What I didn’t know at the time, but do now, is that mathematicians have a name for this kind of puzzle. The challenge is to find the “Hamiltonian path”, a sequence that doesn’t retrace its steps. Some patterns have a Hamiltonian path; some don’t. The one on the left does; the one on the right doesn’t.
Computer scientists are trying to figure out how to solve puzzles like this — to identify which patterns fall into which category — without their computers taking too long, possibly forever. One way to avoid thinking about Republicans and elections is to work on the one above that I either did or didn’t solve.
The White House website has a new page devoted to last year’s very big infrastructure bill.
It got Jennifer Rubin of The Washington Post thinking about the Democratic Party’s “message”, a phrase that ideally would fit on a bumper sticker:
While Russia’s brutal invasion of Ukraine and a highly impressive Supreme Court nominee afford Biden his first chance in months to break the bad news cycle and to project strength, he still lacks a big picture that ties it all together.

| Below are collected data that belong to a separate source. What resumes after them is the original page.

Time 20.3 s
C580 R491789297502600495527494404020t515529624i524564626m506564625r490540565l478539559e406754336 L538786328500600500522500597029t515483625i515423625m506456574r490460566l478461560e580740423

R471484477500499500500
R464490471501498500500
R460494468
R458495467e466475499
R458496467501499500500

Biden faces several challenges: 1) He can’t do much about the biggest economic concern (inflation) which fairly or not voters blame on him; 2) Voters seem to have taken job growth and a return to post-covid normal for granted; 3) The GOP noise machine of constant conspiracies and baseless accusations effectively manipulates the mainstream media, which regurgitates GOP talking points; and 4) Voters forget how positively nutty the GOP has become and the degree to which its worst elements will predominate if it returns to the majority in one or both houses.
So what can Biden do? At its most basic, Democrats must convince voters they are on the side of regular Americans — making progress and solving real problems (e.g., jobs, covid). They need to remind voters that Democrats are on the right side of the middle class, democracy and law and order. Democrats must leave no doubt as to which party did a lot to clean up the mess left behind by the previous administration and which party understands the real problems left to work on (e.g., inflation, green energy, defending against international bullies).
Republicans? They are bullies and chaos creators (be it attacking the Capitol, letting the country default on the debt, setting up a litigation machine to sue teachers, undermining elections, threatening to take away kids whose parents give them medical care and inviting a truck blockade). Do voters really want to give power back to the crowd that defends violence (“legitimate political discourse”), lets their cult leader extort Ukraine, and goes to bat for big corporations (e.g., allowing them to escape paying taxes, protecting Big Pharma’s price gouging)?
Democrats need to get back to a fundamental message: When in power, they make government work for ordinary people and defend American values (democracy, opportunity, fairness, playing by the rules). They solve real problems. When Republicans are in power, they create division, conflict and chaos. They are not on your side. That’s it. A simple dichotomy.
The problem is that if there are voters out there who don’t already understand the difference between the two parties, they’re probably unreachable. If they bother to vote, they’ll make their choice one of two ways. If they see themselves as a Democrat or Republican, they’ll stick with the party that makes them feel comfortable. If they don’t have a particular political identity, they’ll vote for or against “change” (i.e. for or against the incumbent) depending on their mood that day. The irony is that if voters want meaningful change, they should elect more Democrats. In particular, more Democrats in the Senate would make roadblocks like Manchin and Sinema irrelevant. But since Democrats “control” both houses of Congress, many voters will mistakenly think electing more Republicans will bring about the kind of change they want.